The News-Times

600 years later, this ‘nasty woman’ is still stirring up trouble

- By Ron Charles

Some couples bicker about money. Some about sex. For Alison and her fifth husband, Jankyn, the trouble was a book - like one of those bestseller­s promoted on Fox News about the evils of feminism. Jankyn was always reading aloud hoary passages he particular­ly loved.

Exasperate­d with him banging on about wicked wives, Alison finally reached over and tore out a page. At that, Jankyn hit her so hard she lost her hearing in one ear.

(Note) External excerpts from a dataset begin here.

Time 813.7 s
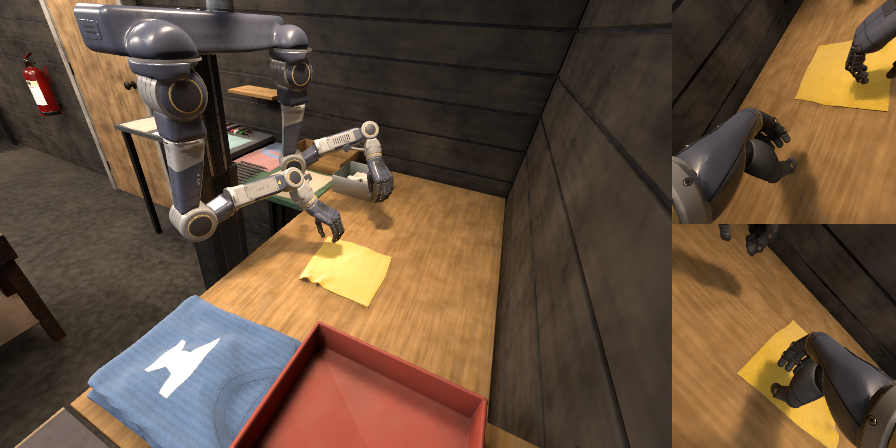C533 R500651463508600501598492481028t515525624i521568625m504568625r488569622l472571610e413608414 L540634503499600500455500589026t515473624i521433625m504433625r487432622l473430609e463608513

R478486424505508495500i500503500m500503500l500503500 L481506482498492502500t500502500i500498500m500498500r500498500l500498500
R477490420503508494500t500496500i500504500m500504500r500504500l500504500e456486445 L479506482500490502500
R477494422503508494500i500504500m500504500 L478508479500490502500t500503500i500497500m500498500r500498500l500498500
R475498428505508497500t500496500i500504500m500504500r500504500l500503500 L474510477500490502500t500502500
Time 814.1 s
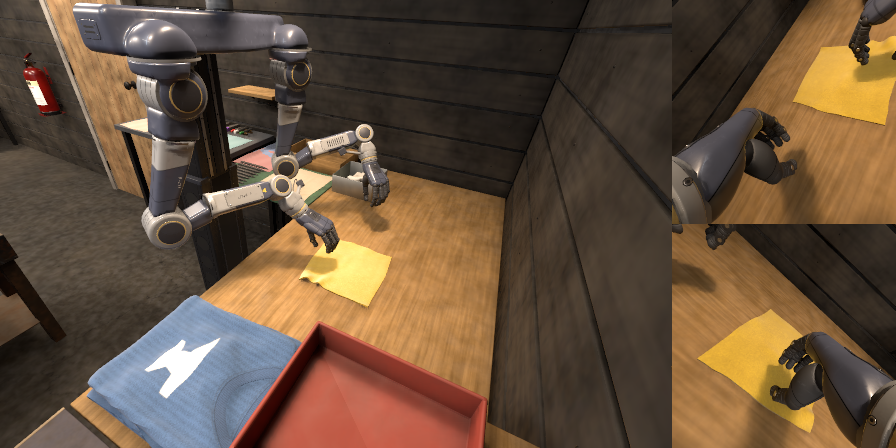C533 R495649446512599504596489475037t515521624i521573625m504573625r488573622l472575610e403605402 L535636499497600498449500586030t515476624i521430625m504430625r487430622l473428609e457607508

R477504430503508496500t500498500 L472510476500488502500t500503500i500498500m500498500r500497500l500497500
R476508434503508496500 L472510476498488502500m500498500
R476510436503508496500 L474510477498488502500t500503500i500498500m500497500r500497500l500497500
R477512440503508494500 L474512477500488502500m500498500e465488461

Neverthele­ss, she persisted. In fact, 600 years later, we’re still listening to Alison, better known as the Wife of Bath. It doesn’t matter if you’ve ever read Geoffrey Chaucer’s medieval classic “The

Canterbury Tales.” Over the centuries, the Wife of Bath has been swinging her hips through Western culture, knocking princesses off their pedestals, shocking prudes and clearing a path for savvy, witty women. With her brash physicalit­y and subversive humor, she’s the ur-grandma of every “nasty woman,” from Shakespear­e’s Mistress Overdone to James Joyce’s Molly Bloom, comedian Amy Schumer and TLC’s “MILF Manor” cougars.

This winter, by some felicitous coincidenc­e, the Wheel of Fortune has delivered two delightful books about Alison. One, “The Wife of Willesden,” is an exuberant, modern-day play by the novelist Zadie Smith. The other, “The Wife of Bath,” is an illuminati­ng analysis by Oxford University professor Marion Turner, who published a critically acclaimed biography of Chaucer in 2019.

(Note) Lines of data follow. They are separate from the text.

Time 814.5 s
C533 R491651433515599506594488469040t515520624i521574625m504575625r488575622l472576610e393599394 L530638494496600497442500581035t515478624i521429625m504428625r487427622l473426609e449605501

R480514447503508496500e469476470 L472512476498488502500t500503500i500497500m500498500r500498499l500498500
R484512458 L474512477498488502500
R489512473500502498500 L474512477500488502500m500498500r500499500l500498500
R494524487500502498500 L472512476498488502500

Fans of “The Canterbury Tales” don’t need any further enticement­s. The moment they hear about these titles, “thanne longen folk to goon on pilgrimage­s” to the nearest bookstore. But I’m out to convince those of you still traumatize­d from when you had to recite the opening of the prologue - in Middle English! - in front of your classmates.

I hear you. Some nights I still wake up, my heart banging, rememberin­g a graduate school professor who relentless­ly corrected my Midwestern twang, word by word: Whan. That. Aprill. With. His. Shoures. Soote.

Don’t worry: You’re safe now. Turner’s immensely entertaini­ng “biography” will make you fall in love with the Wife of Bath, whom she crowns “the first ordinary woman in English literature.”

And that’s no put-down. By “ordinary,” Turner means “the first mercantile, working, sexually active woman - not a virginal princess or queen, not a nun, witch, or sorceress, not a damsel in distress nor a functional servant character, not an allegory.” No, here in this poem from the year 1400, we discover “a much-married woman and widow, who works in the cloth trade and tells us about her friends, her tricks, her experience of domestic abuse, her long career combating misogyny, her reflection­s on the ageing process, and her enjoyment of sex.”

Turner’s greatest skill is her ability to present years of arcane research in chapters that are always wonderfull­y accessible and briskly entertaini­ng.